A Little “Seeing Things” Challenge

Maybe your Thanksgiving will be quieter and/or less busy than it has been in other years. So, here’s my challenge, especially if you are feeling low: journal a list of 20 things you are grateful for that are specific to the year 2020. Try to focus on 20 things that have come to you this year or you have learned or experienced that you would not have were it not for the events of this year. This is not to diminish the real pain, turmoil, and loss we’ve collectively experienced. This is not to romanticize anything about a raging virus, the real inequities that have been made vividly clear, or the political turmoil we’ve endured. This is to take time to see where the pain, turmoil, and loss has cracked us open to new mercies. And how can those new mercies make us better people?
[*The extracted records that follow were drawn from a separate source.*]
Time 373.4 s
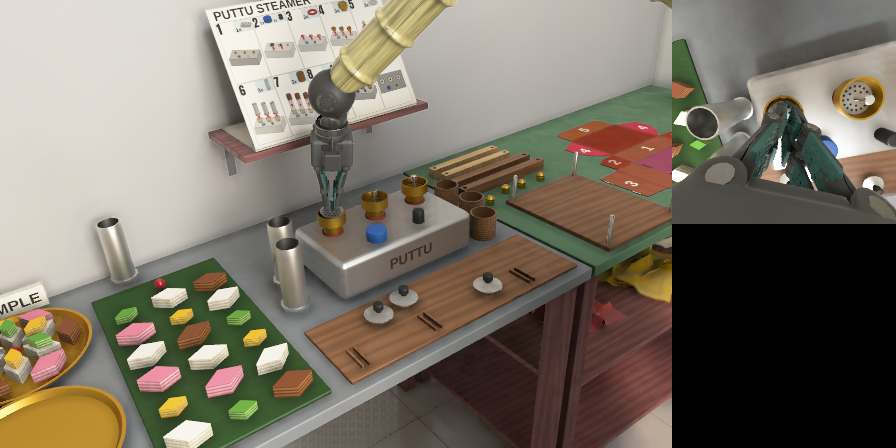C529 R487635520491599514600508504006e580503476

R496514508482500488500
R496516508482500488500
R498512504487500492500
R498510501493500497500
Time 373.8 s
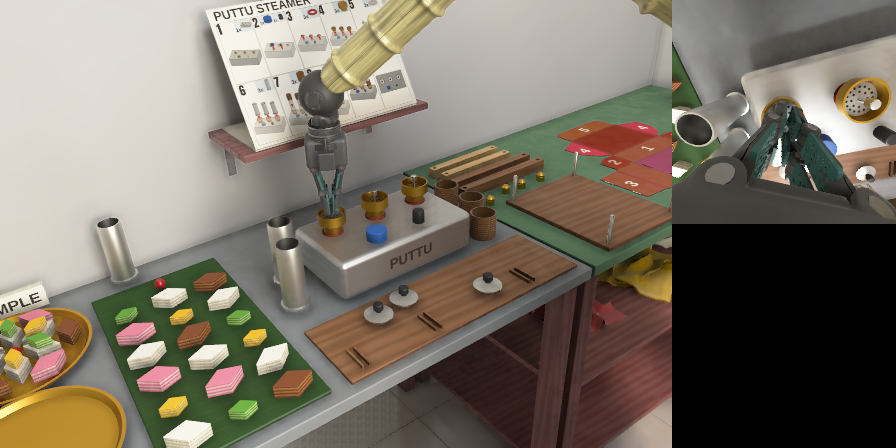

I’ve made it to eleven so far, and my original plan was to share them here, but many of them are too raw and personal to share online with my first and last name attached. I have to share a couple of examples, though, since I’m asking others to do it. My list ranges from “small” things like Click List at Kroger (which I was regretfully pretty judgey and eye-rolly about when it came out a couple of years ago only to be delighted that the mechanism was nicely in place when I needed it!) to more brutal things like the example below:

Number 9: Humiliation. This year came to bring all of us to a lowered place. We had a few options in responding: to kick and scream and object to anything we perceived as loss, to ruefully adjust and grumble and whine, or to be taken low, to let go, to see things anew. The pandemic showed me how little control I have. I couldn’t find any way to solve things or help besides staying home. The voices of Black people, Indigenous people, and People of Color came bringing Truth in a time where I could not distract myself from the shame. More generally, I have seen houses built upon the sand go sliding away in every direction. It’s not been just humbling. It’s been humiliating. But I’m grateful for it because denial and repentance cannot coexist. There’s so far still to go, but I know these things now: I don’t want to ignorantly see things through cultural lenses. I don’t want historical myths to cloud my heart. I want to see things clearly. I want to see things from down on the ground, aching and muddy. I don’t want to love half-way. I want to love like my God does, the God who came by way of bloody human birth, who spit and rubbed sight into a man’s eyes, who held up mirrors to the powerful and was murdered for it. I don’t want to turn from the reflection he shows me. I want to recognize I’m more Zacchaeus than the poor people he exploited. I want to come down like Zacchaeus, to make changes and make things right. It takes this humbling humiliation.

The list will hurt. It will take a while. But I think we owe it to ourselves and to this weary world to shift perspectives. We still have a ways to go before any of this gets better. For myself, I hope by making the choice today to look for mercies, to look for where the scars of my pruning may blossom into a more fruitful tomorrow, that I may offer a better version of myself to the world.